Google mengucurkan investasi jumbo Rp240 triliun di Finlandia untuk pusat info AI dan membeli 50 persen pasokan listrik dari PLTN Loviisa.(AFP)
RAKSASA teknologi asal Amerika Serikat, Google, mengumumkan investasi dahsyat senilai 13 miliar euro (sekitar Rp240 triliun) di Finlandia. Langkah jumbo ini dilakukan untuk memperkuat prasarana kepintaran buatan (AI), termasuk kesepakatan membeli hingga separuh dari total produksi listrik salah satu Pembangkit Listrik Tenaga Nuklir (PLTN) di negara tersebut.
Google menyatakan paket investasi ini bakal mendanai pembangunan tiga pusat info baru, memperluas akomodasi nan sudah ada, serta mendukung beragam proyek daya demi memenuhi melonjaknya permintaan jasa AI.
"Ini adalah investasi tunggal terbesar Google di Eropa dan bukti kepemimpinan Finlandia dalam membangun prasarana AI secara bertanggung jawab," tulis Google dalam keterangan resminya.

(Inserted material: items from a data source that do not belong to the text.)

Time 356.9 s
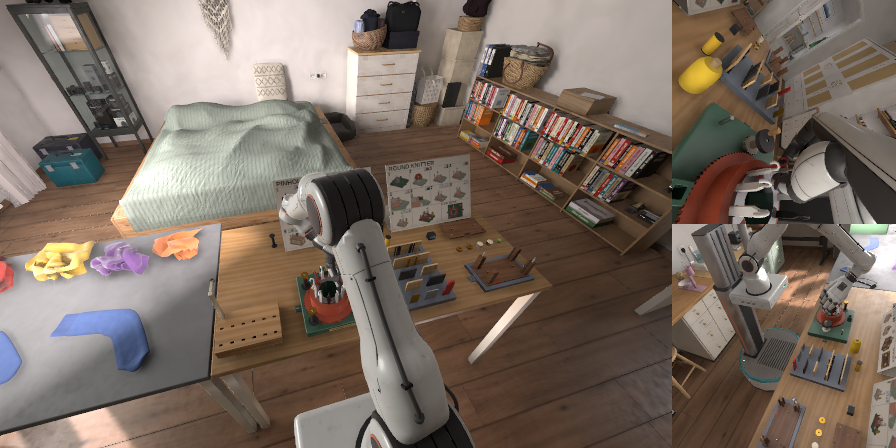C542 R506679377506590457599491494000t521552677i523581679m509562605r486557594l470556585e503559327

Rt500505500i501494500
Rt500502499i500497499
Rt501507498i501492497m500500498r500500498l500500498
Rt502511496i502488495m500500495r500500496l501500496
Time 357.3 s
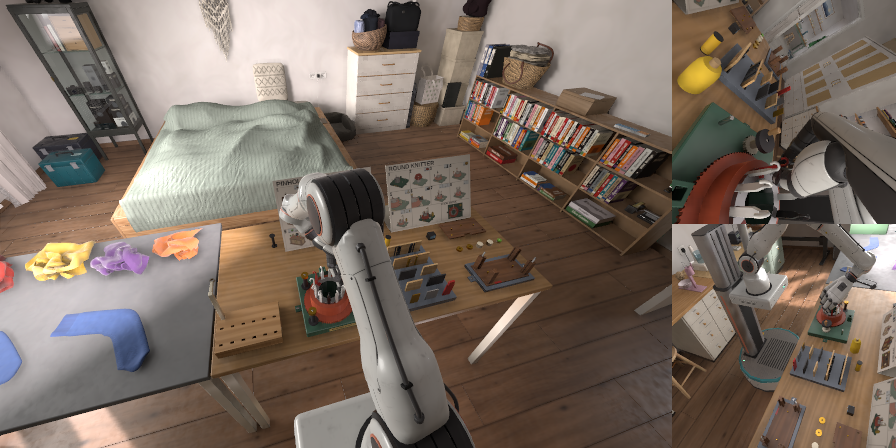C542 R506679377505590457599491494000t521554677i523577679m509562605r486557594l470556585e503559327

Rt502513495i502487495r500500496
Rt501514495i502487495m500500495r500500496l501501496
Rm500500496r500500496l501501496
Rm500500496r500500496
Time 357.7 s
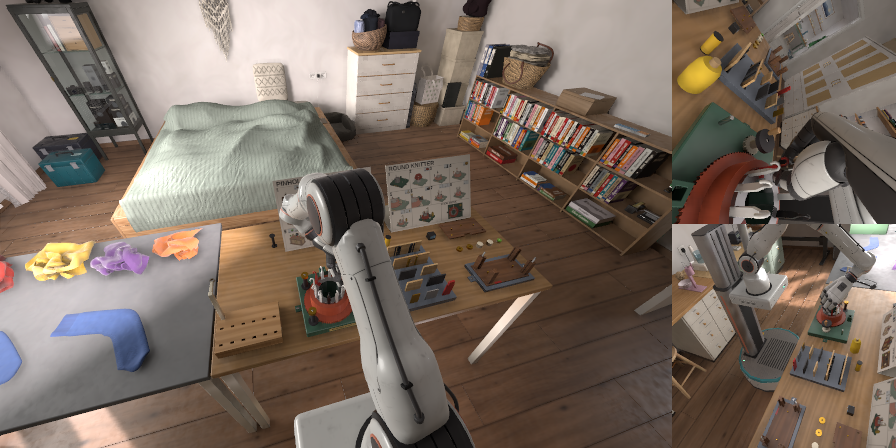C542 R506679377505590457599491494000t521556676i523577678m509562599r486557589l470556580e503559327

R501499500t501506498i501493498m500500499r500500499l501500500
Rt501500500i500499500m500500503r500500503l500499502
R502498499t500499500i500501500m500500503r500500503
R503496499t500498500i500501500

Perdana Menteri Finlandia, Petteri Orpo, menyambut baik keputusan investasi tersebut.
"Keputusan Google adalah bukti nyata dari kekuatan kami," ujar Orpo dalam sebuah pernyataan.

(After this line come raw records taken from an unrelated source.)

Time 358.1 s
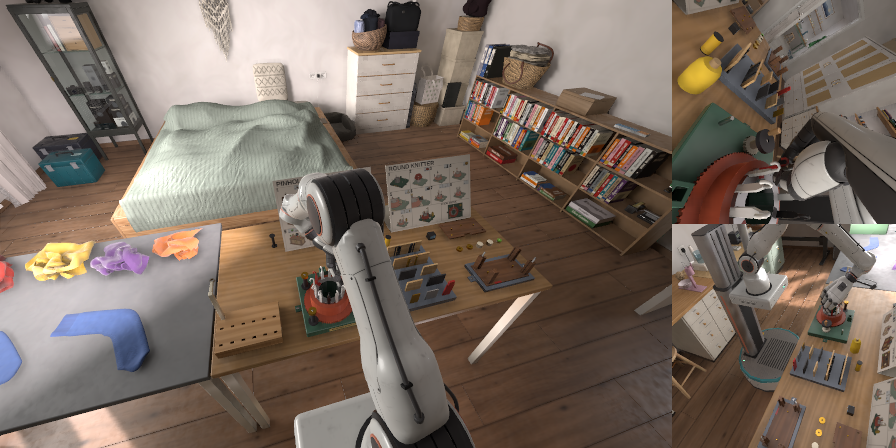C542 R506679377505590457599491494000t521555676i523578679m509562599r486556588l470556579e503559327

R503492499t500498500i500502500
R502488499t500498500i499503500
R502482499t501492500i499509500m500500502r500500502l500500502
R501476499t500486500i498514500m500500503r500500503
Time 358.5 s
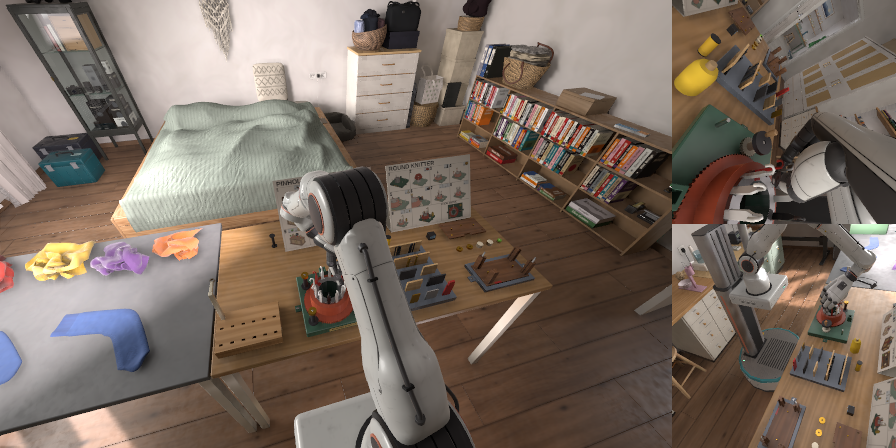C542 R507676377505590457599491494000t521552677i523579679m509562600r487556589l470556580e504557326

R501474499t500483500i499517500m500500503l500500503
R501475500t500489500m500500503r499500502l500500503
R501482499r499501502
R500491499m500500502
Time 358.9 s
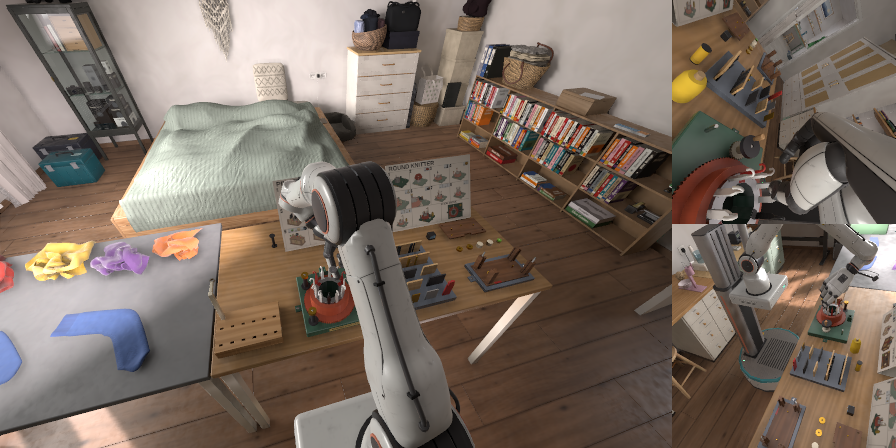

Sebagai bagian dari kesepakatan, Google menandatangani perjanjian berdurasi 22 tahun dengan perusahaan daya Finlandia, Fortum, untuk membeli hingga 50% daya listrik nan dihasilkan dari PLTN Loviisa. Saat ini, PLTN Loviisa memasok sekitar 10% dari total kebutuhan listrik Finlandia.
Google memproyeksikan investasi ini bisa menyerap lebih dari 37.000 tenaga kerja selama masa bangunan nan dijadwalkan berjalan pada 2027 dan 2028, serta menyumbang 3,6 miliar euro per tahun bagi PDB Finlandia.
"Nilai dari ekonomi info meluas jauh melampaui investasi langsung hingga memicu inovasi, penelitian, dan pengembangan. Memperdalam kerjasama kami dengan Google bakal memberikan faedah berkepanjangan bagi kedua belah pihak," tambah Orpo.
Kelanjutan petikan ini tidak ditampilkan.